Why Agentic AI Is Bringing CPUs Back Into the Spotlight

May 3, 202611 min · readRECENTS ARTICLE

Why Agentic AI Is Bringing CPUs Back Into the Spotlight

#ai #inference #agentic-ai #gpu #cpu #blackwell #gb300 #grace #rubin #vera

A funny thing is happening in AI infrastructure conversations: the CPU has started walking back into the room with confidence.

Not in the old “the CPU runs everything” way. That era is gone for frontier AI. The GPU is still where most of the expensive tensor math happens. It is still the engine that turns parameters, attention, and activations into tokens.

But as workloads move from training to inference, and from inference to agentic systems, the shape of useful work changes. The model does not just consume a batch and produce a loss. It waits for users. It streams. It calls tools. It retrieves context. It validates. It retries. It manages memory. It enforces policy. It handles tenants. It watches budgets. It decides whether a request should go to a fast path, a cheap path, a safe path, or no path at all.

That work is not “just overhead.” In production inference, it is the difference between an AI demo and an AI service.

So yes, the CPU is back.

The twist is that this does not make the GPU story weaker. It makes the full-system story much more important.

The ratio sketch is directionally right

The image that kicked off this post makes a useful argument: the GPU-to-CPU ratio gets less extreme as AI moves through three eras.

Training, inference, and agentic AI shift the useful CPU role from GPU-heavy training to CPU-aware agentic systems — The ratios are directional, not laws of physics. The workload decides the real balance.

In the training era, the center of gravity was obvious. You wanted as much GPU compute, HBM capacity, and interconnect bandwidth as the budget and power envelope allowed. CPUs mattered, but mostly as hosts and feeders. If the GPUs were not busy, the system was failing.

Inference made the CPU more visible. Serving is not a single giant matrix operation. It is thousands or millions of uneven requests fighting for latency, fairness, memory, and cost. Decode is sequential. KV cache grows. Sessions become sticky. Batch shape changes every few milliseconds. Routing becomes a cost decision. Suddenly, the host side matters more.

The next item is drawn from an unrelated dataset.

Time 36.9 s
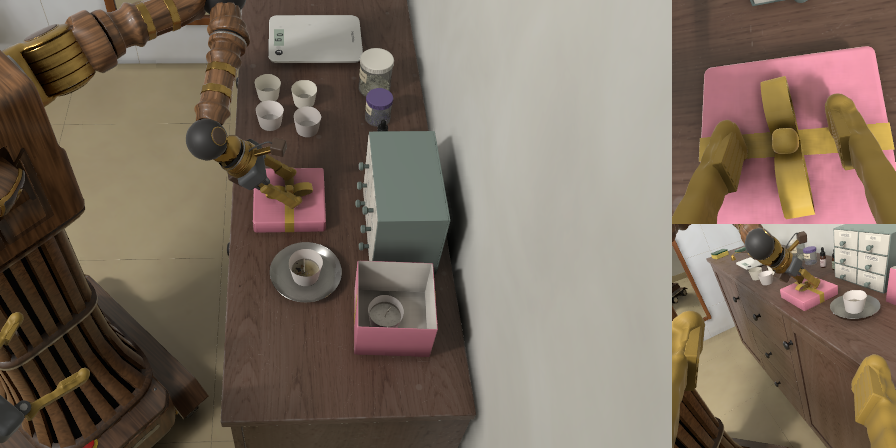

Agentic AI turns the dial again. Agents do not just generate a response. They run loops:

plan
retrieve
call a tool
inspect output
revise the plan
call another tool
verify
stream a response
save state
maybe do it all again

That loop is CPU-rich. It is full of orchestration, state machines, security checks, JSON parsing, tool authorization, sandboxing, queue management, and observability. The GPU still does the model math, but the CPU increasingly decides what work reaches the GPU, when it reaches it, and whether it is allowed to happen.

That is the real story. Not “CPU beats GPU.” More like “the control plane is now part of the product.”

What Intel got right

Intel’s April 23, 2026 Q1 prepared remarks are useful because they say the quiet part plainly: server CPU demand is being pulled forward by the evolution of AI “from foundational training to inference and from inference to agentic.” Intel also called out host CPU roles around memory, security, and networking orchestration.

That is directionally correct.

As AI systems become services instead of experiments, CPUs do more of the work that customers actually feel:

Production concern	Why CPU-side work grows
Multi-tenant fairness	Schedulers need to protect queues, quotas, and latency classes
Tool use	Agents need auth, API calls, sandboxes, serialization, and retries
Retrieval	Search, ranking, chunking, metadata filtering, and cache lookups sit around the model
KV cache management	Long-context and multi-turn systems need memory bookkeeping and placement
Safety and policy	Prompt security, PII checks, tool authorization, and audit logs run outside the model
Observability	Token SLOs, traces, error reasons, and cost metrics are control-plane work

This does not make GPUs less important. It makes the system around the GPU more important.

And that is where the argument starts to get interesting.

The platform was already moving this way

It is tempting to describe this transition as “GPUs got less important.” That misses the actual architecture move.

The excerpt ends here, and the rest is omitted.